Focus: UK PLC is top dog - who needs Europe?
Those who stand against EU federalism are cast as Little Englanders,
too dim or prejudiced to be taken seriously. But, says David Smith,
they are right. Britain is better than Europe. Euroscepticism is the
intelligent way ahead



In his Whitehall office, a cabinet minister was bemoaning the fact
that the government does not get enough credit for cutting
unemployment — which last week dropped to 860,000, its lowest
for nearly 30 years.
There have been plenty of articles, it was pointed out to him, that
contrast Britain’s low unemployment with the high jobless totals
in Europe.



His response was illuminating. “That’s not good
enough,” he said. “Doing better than Europe is easy. The
real compliment would be to say that we’re doing better than
everywhere else.”

Such a response would have been unthinkable even five years ago. A
decade ago it would have been regarded as the height of absurdity. But
it is true and it represents — more than anything else —
the reason for the profound shift in Britain’s attitudes to
Europe.

After last weekend’s strong performance by the UK Independence
party (UKIP), in which it took 16% of the vote and 12 seats in the
European parliament elections, the pro-European Union lobby has been
desperately looking for excuses.

UKIP’s elected members of the European parliament, all white
middle-aged men aged between 50 and 65, appeal, it is said, to
Britain’s “golf club tendency”: men in blazers still
harking back to the war. Perhaps this month’s D-Day
commemorations set them off. Add a perma-tanned former television
presenter who has made some explosive comments about Arabs and the
lure of UKIP to Little Englanders is irresistible, but will fade as
quickly as it emerged.

Or, to take Tony Blair’s favourite tack, the people of Britain
have fallen prey to the lure of the Eurosceptics because of
“unrelenting” Fleet Street misreporting of Brussels.
Voters, according to the prime minister, have been fooled into
genuinely thinking that the EU will give us straight bananas,
compulsory driving on the right and the replacement of the Queen as
head of state.

It is, of course, complete nonsense. Polls show that a hard core of at
least 25% of people would vote to withdraw from the EU and that
“softer” Euroscepticism — stay in but limit
Europe’s powers and influence over Britain — is also
rising. The real surprise was not that UKIP did so well but that it
did not do better.

The message of these polls is quite straightforward. The pro-EU lobby
would want to paint opposition to Europe as the preserve of the
uneducated who, if they could only find out properly about Europe,
would be much keener on it. But the reality is very different.

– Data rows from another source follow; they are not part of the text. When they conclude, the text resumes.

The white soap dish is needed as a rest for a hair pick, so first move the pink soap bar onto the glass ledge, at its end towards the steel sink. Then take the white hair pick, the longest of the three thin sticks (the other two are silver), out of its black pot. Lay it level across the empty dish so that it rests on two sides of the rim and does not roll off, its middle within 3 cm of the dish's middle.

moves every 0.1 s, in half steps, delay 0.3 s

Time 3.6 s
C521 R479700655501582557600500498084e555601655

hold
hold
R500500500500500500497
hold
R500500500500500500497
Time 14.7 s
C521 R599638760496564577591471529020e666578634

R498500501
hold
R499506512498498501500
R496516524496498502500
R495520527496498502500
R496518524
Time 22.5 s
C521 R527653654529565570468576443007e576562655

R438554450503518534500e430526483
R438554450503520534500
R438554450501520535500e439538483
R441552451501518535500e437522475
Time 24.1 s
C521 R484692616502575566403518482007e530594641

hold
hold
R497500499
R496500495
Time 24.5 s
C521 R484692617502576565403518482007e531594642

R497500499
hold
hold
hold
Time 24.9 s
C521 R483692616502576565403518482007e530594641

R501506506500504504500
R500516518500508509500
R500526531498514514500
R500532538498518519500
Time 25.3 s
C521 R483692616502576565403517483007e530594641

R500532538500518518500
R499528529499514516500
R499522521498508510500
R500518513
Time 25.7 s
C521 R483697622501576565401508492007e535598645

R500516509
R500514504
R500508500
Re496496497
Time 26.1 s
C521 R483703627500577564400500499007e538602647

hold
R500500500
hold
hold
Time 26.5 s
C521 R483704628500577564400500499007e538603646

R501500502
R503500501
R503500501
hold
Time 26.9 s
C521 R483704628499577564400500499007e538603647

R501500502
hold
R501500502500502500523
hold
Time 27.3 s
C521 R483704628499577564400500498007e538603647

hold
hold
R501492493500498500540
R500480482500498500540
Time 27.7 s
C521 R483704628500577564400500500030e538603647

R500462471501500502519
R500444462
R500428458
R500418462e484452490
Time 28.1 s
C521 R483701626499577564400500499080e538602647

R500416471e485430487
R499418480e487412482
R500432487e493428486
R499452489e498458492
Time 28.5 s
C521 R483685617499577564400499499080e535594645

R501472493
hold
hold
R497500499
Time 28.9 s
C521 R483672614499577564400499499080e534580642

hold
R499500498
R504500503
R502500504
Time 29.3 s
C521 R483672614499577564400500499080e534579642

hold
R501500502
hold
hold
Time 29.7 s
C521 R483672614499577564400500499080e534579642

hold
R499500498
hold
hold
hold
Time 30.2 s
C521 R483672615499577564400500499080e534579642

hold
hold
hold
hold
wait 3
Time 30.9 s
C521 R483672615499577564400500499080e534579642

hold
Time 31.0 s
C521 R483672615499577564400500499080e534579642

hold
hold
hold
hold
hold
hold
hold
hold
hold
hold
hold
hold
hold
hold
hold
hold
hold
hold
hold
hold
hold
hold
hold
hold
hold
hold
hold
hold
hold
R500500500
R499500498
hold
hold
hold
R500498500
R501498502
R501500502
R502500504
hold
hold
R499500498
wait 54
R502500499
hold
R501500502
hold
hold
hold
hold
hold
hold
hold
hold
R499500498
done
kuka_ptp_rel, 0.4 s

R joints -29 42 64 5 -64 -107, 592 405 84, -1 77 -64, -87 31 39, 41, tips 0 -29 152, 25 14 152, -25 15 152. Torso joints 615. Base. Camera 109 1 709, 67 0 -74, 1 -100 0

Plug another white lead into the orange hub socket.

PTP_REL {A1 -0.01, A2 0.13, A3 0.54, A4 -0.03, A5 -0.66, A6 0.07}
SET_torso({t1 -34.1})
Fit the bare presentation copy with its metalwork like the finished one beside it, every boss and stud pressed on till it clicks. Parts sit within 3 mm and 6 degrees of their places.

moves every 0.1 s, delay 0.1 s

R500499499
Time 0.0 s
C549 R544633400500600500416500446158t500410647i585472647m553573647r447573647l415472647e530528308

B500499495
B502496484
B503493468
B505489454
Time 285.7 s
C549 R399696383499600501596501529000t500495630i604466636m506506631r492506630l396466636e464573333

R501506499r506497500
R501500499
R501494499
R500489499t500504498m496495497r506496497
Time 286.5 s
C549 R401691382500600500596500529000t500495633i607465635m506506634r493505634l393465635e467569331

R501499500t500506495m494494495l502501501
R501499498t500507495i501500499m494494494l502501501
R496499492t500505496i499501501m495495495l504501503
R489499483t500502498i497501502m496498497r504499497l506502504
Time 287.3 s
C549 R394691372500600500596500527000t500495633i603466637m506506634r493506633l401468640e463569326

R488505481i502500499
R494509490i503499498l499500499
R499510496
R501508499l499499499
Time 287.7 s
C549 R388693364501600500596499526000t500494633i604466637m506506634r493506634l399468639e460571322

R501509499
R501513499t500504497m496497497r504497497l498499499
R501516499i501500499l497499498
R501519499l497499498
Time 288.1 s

Euroscepticism has become the intelligent option. There is nothing
irrational about it. For the first time in half a century, Britain is
doing demonstrably better than the rest of Europe. It used to be that
we feared missing out on prosperity by not integrating more closely
with Europe.

Now the rational worry — which applies to both the constitution
and the euro — is that we will risk prosperity by entangling
ourselves more tightly with Europe.

Britain’s unemployment rate, on a comparable basis, is 4.8%,
against 9.4% in France and 9.8% in Germany. Unemployment stands at
under half the EU average.

Per capita gross domestic product in Britain, according to a new
report from Capital Economics, is higher at $30,200 (£16,440), than
Germany’s $29,200 or France’s $28,500.

The economic momentum is with us. Britain has been growing
continuously for 12 years, during which time other EU countries have
suffered at least one recession and in some cases two. The sick man of
Europe has made a remarkable recovery.

“The divergence in economic performance between the main
continental economies and us began about 10 years ago and will
continue for the foreseeable future unless we get dragged down by the
constitution and the charter of fundamental human rights,” said
Ian Milne, a businessman and author for the think tank Civitas.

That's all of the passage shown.